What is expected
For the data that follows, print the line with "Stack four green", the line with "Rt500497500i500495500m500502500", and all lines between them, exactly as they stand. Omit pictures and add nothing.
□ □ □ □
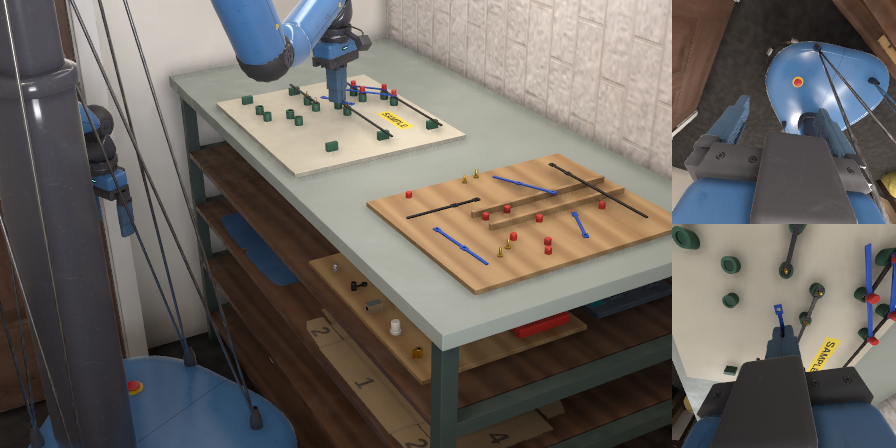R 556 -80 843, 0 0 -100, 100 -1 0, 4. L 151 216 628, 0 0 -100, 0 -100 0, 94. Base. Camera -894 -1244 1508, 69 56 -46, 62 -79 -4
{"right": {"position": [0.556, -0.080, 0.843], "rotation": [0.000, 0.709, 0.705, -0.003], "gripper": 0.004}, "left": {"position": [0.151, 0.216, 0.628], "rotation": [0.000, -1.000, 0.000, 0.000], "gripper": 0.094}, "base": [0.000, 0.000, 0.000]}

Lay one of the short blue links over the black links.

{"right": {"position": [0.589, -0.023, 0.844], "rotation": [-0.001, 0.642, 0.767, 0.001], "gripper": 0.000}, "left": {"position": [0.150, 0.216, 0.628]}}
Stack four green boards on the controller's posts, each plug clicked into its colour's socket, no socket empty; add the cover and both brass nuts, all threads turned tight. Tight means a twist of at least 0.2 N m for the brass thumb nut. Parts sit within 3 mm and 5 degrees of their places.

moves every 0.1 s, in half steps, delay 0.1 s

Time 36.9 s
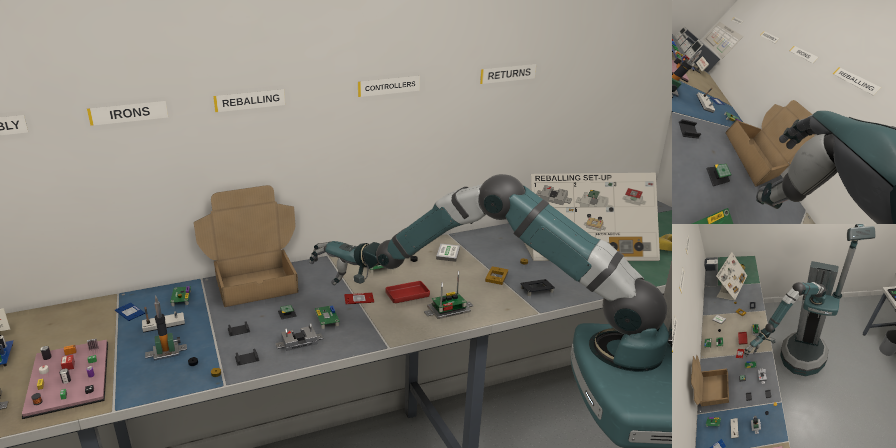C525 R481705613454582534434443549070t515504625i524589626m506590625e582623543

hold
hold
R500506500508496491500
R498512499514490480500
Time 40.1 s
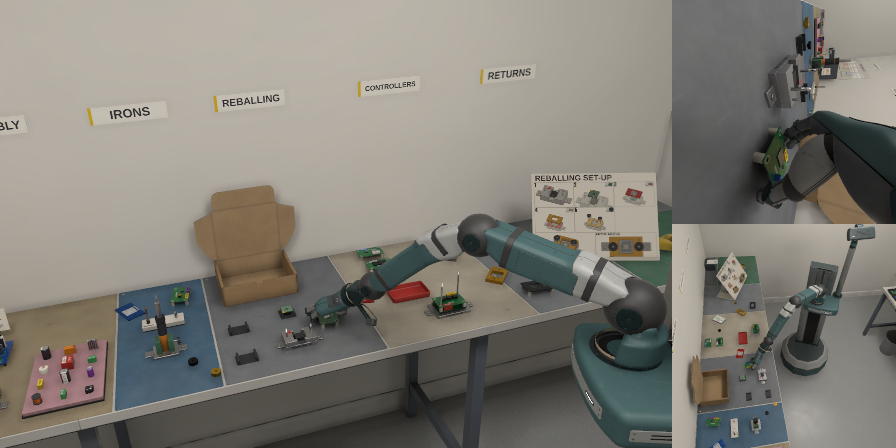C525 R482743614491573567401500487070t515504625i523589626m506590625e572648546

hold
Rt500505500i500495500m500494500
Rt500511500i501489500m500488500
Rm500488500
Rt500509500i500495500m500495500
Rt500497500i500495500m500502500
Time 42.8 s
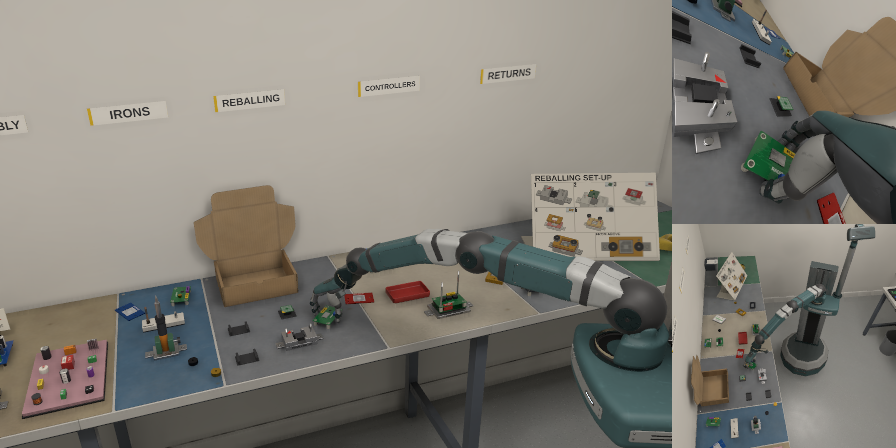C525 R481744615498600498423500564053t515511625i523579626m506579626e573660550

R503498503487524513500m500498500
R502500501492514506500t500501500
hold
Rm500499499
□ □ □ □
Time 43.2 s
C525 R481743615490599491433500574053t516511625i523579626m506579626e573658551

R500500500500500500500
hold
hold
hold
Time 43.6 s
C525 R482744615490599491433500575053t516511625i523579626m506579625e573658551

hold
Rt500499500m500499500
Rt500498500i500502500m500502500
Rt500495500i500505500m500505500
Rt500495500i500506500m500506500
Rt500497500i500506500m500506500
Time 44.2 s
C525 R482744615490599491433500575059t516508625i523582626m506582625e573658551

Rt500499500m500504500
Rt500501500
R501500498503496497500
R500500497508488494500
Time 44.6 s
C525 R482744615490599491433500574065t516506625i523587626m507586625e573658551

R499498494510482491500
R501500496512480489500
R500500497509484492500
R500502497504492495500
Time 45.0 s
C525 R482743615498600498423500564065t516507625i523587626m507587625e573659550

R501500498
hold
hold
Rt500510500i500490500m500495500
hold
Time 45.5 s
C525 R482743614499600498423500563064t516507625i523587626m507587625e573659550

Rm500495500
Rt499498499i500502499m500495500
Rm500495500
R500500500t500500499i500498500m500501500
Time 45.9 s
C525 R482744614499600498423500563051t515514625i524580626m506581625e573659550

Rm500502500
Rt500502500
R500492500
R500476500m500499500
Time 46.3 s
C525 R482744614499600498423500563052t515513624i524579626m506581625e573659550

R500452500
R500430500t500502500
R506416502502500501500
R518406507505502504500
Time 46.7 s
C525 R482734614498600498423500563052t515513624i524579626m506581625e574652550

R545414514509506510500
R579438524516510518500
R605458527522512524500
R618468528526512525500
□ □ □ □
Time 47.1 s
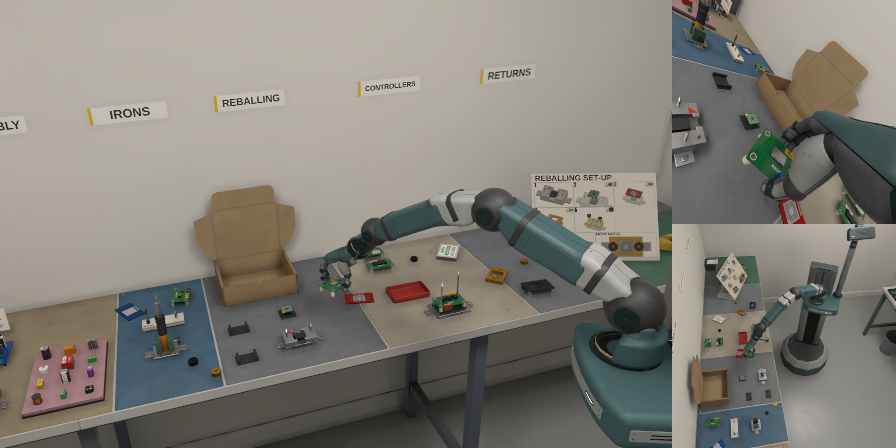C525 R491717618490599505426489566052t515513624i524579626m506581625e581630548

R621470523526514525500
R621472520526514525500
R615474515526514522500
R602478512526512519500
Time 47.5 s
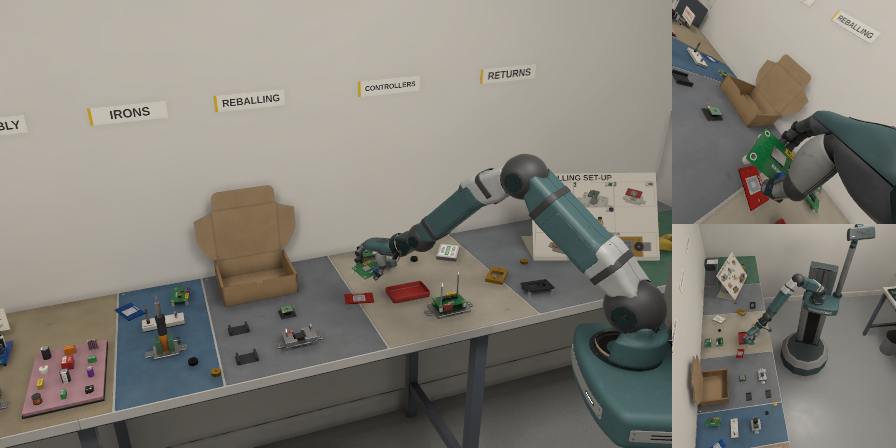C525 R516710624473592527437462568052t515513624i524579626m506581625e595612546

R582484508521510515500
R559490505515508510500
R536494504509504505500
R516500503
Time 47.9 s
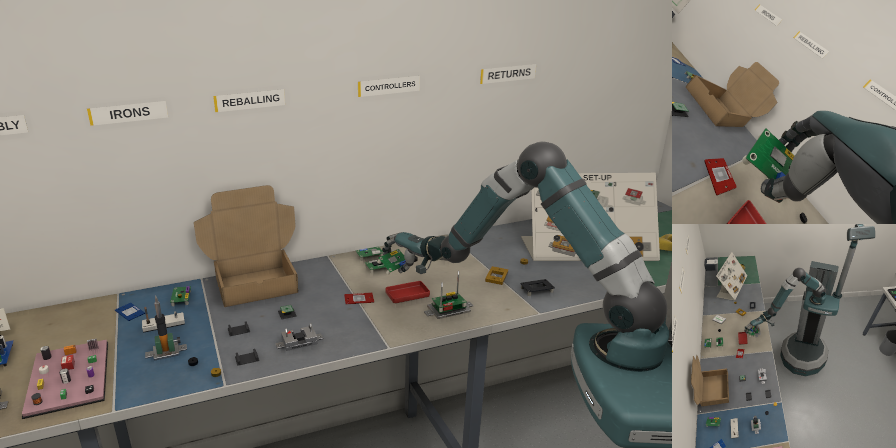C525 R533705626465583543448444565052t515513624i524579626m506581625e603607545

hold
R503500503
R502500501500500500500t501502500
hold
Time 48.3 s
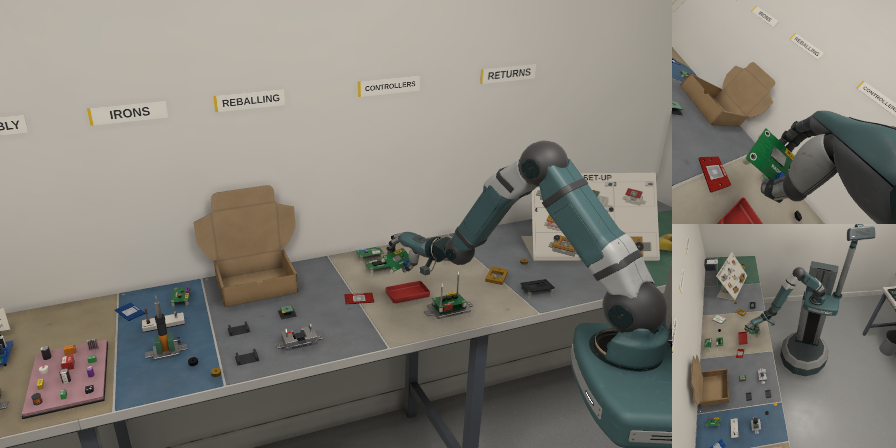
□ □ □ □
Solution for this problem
Stack four green boards on the controller's posts, each plug clicked into its colour's socket, no socket empty; add the cover and both brass nuts, all threads turned tight. Tight means a twist of at least 0.2 N m for the brass thumb nut. Parts sit within 3 mm and 5 degrees of their places.

moves every 0.1 s, in half steps, delay 0.1 s

Time 36.9 s
C525 R481705613454582534434443549070t515504625i524589626m506590625e582623543

hold
hold
R500506500508496491500
R498512499514490480500
Time 40.1 s
C525 R482743614491573567401500487070t515504625i523589626m506590625e572648546

hold
Rt500505500i500495500m500494500
Rt500511500i501489500m500488500
Rm500488500
Rt500509500i500495500m500495500
Rt500497500i500495500m500502500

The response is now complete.